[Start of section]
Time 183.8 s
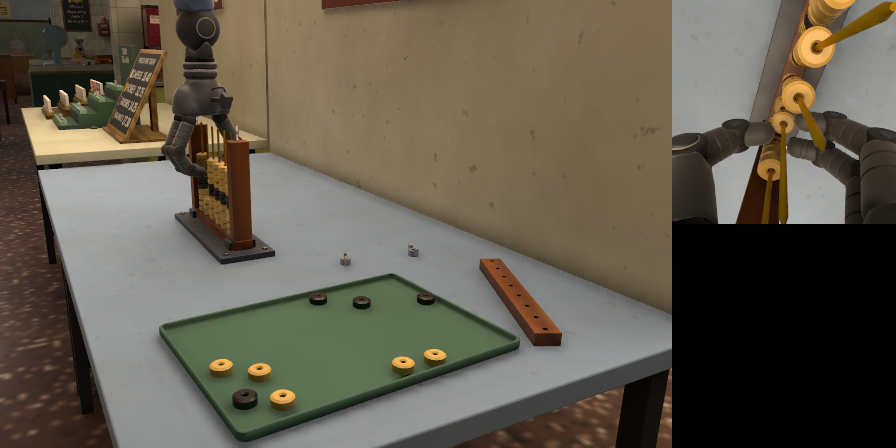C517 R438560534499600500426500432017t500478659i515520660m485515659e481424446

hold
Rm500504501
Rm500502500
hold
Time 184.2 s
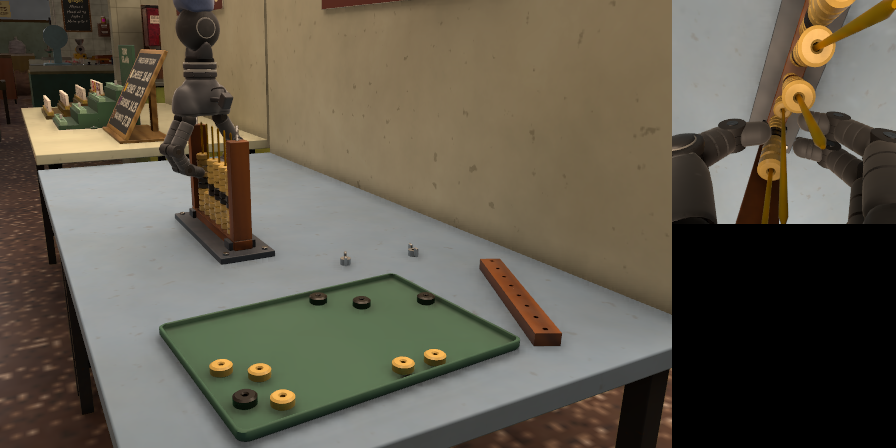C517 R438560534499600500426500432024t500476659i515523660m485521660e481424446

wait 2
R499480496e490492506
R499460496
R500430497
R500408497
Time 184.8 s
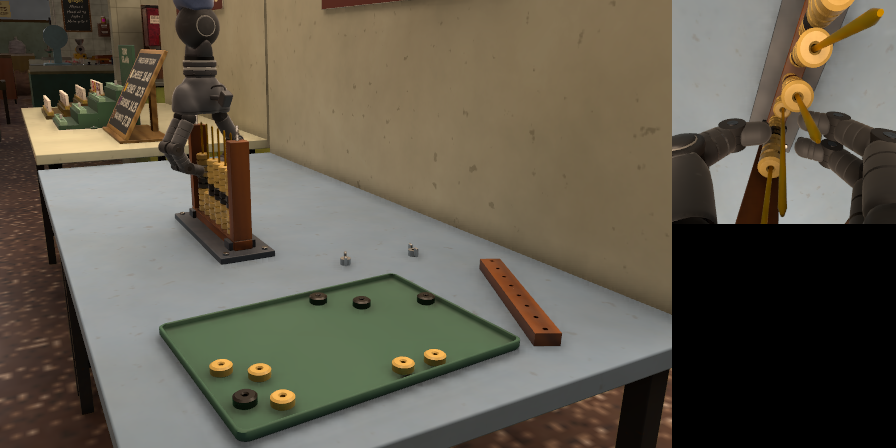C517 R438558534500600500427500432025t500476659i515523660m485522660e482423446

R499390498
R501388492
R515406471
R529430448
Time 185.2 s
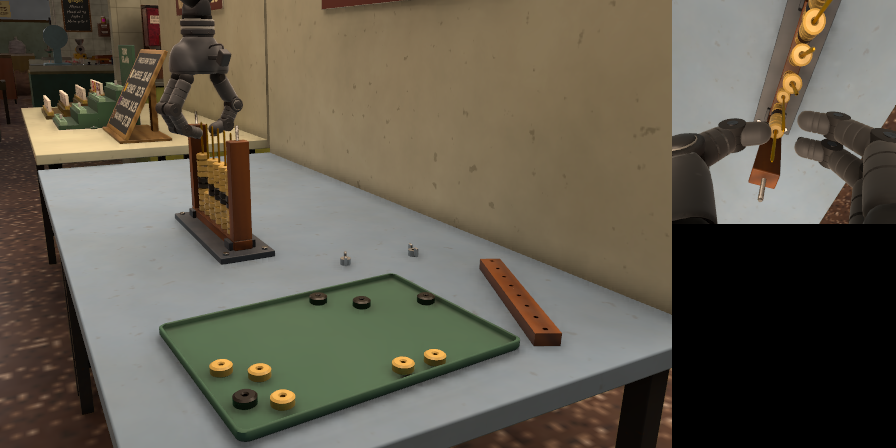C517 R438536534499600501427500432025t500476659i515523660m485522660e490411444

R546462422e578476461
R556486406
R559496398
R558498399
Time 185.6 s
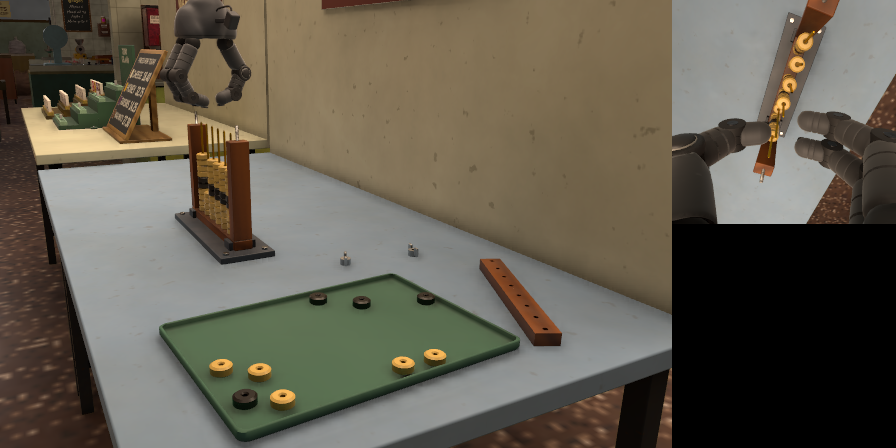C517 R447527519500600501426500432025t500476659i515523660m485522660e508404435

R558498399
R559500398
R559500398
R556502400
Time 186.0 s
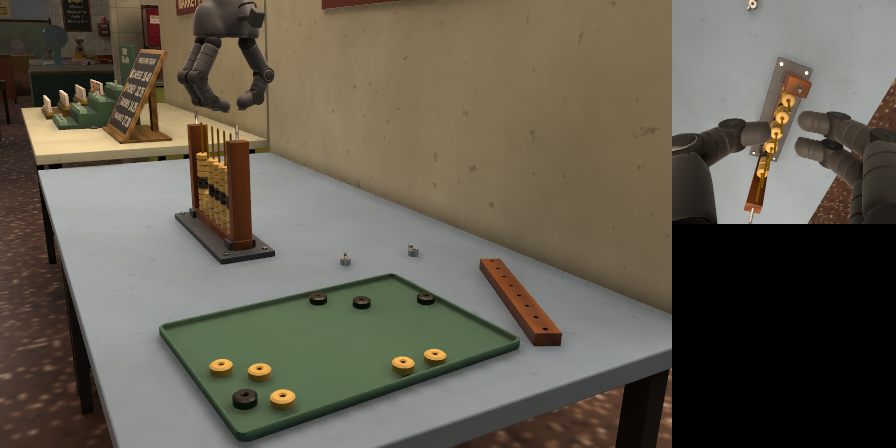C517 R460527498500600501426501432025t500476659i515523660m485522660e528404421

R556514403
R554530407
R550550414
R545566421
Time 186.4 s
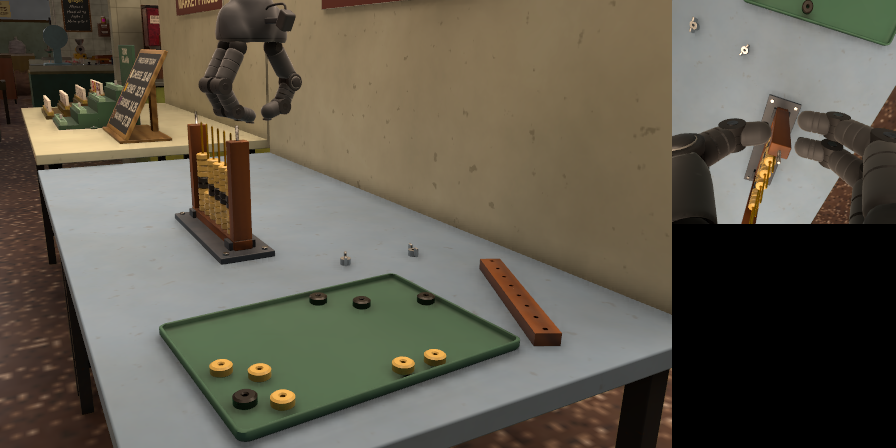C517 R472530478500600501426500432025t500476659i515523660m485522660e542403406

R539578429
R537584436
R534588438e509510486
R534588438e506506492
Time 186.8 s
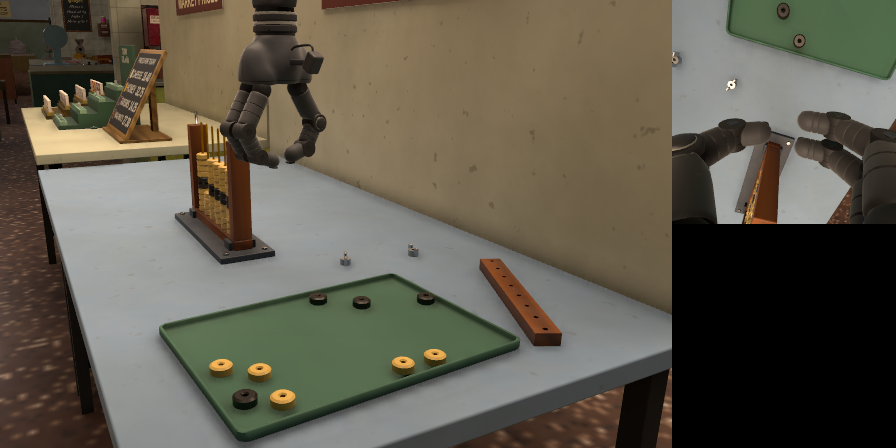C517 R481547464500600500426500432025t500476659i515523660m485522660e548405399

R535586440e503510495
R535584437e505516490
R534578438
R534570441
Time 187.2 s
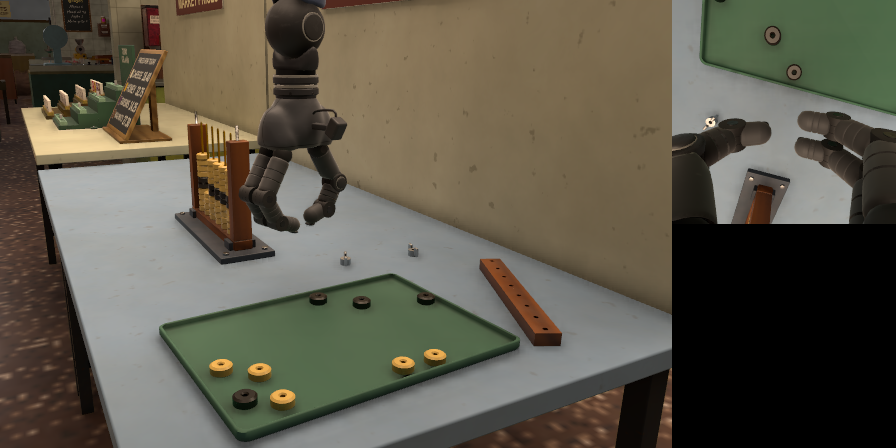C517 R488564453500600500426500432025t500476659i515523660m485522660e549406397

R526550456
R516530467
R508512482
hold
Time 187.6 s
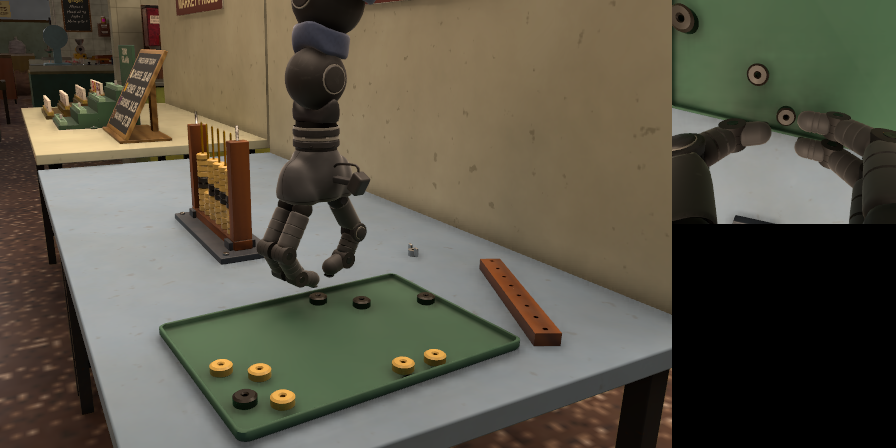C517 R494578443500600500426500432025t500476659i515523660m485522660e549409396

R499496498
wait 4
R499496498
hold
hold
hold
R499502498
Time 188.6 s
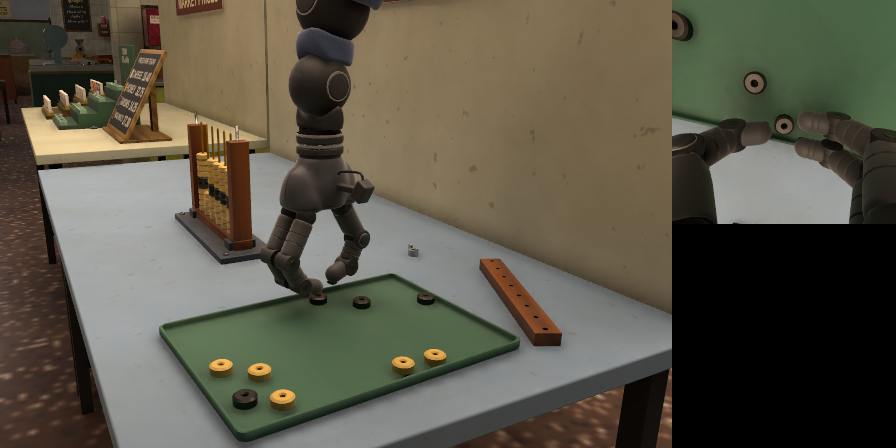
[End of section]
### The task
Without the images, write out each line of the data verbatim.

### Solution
Time 183.8 s
C517 R438560534499600500426500432017t500478659i515520660m485515659e481424446

hold
Rm500504501
Rm500502500
hold
Time 184.2 s
C517 R438560534499600500426500432024t500476659i515523660m485521660e481424446

wait 2
R499480496e490492506
R499460496
R500430497
R500408497
Time 184.8 s
C517 R438558534500600500427500432025t500476659i515523660m485522660e482423446

R499390498
R501388492
R515406471
R529430448
Time 185.2 s
C517 R438536534499600501427500432025t500476659i515523660m485522660e490411444

R546462422e578476461
R556486406
R559496398
R558498399
Time 185.6 s
C517 R447527519500600501426500432025t500476659i515523660m485522660e508404435

R558498399
R559500398
R559500398
R556502400
Time 186.0 s
C517 R460527498500600501426501432025t500476659i515523660m485522660e528404421

R556514403
R554530407
R550550414
R545566421
Time 186.4 s
C517 R472530478500600501426500432025t500476659i515523660m485522660e542403406

R539578429
R537584436
R534588438e509510486
R534588438e506506492
Time 186.8 s
C517 R481547464500600500426500432025t500476659i515523660m485522660e548405399

R535586440e503510495
R535584437e505516490
R534578438
R534570441
Time 187.2 s
C517 R488564453500600500426500432025t500476659i515523660m485522660e549406397

R526550456
R516530467
R508512482
hold
Time 187.6 s
C517 R494578443500600500426500432025t500476659i515523660m485522660e549409396

R499496498
wait 4
R499496498
hold
hold
hold
R499502498
Time 188.6 s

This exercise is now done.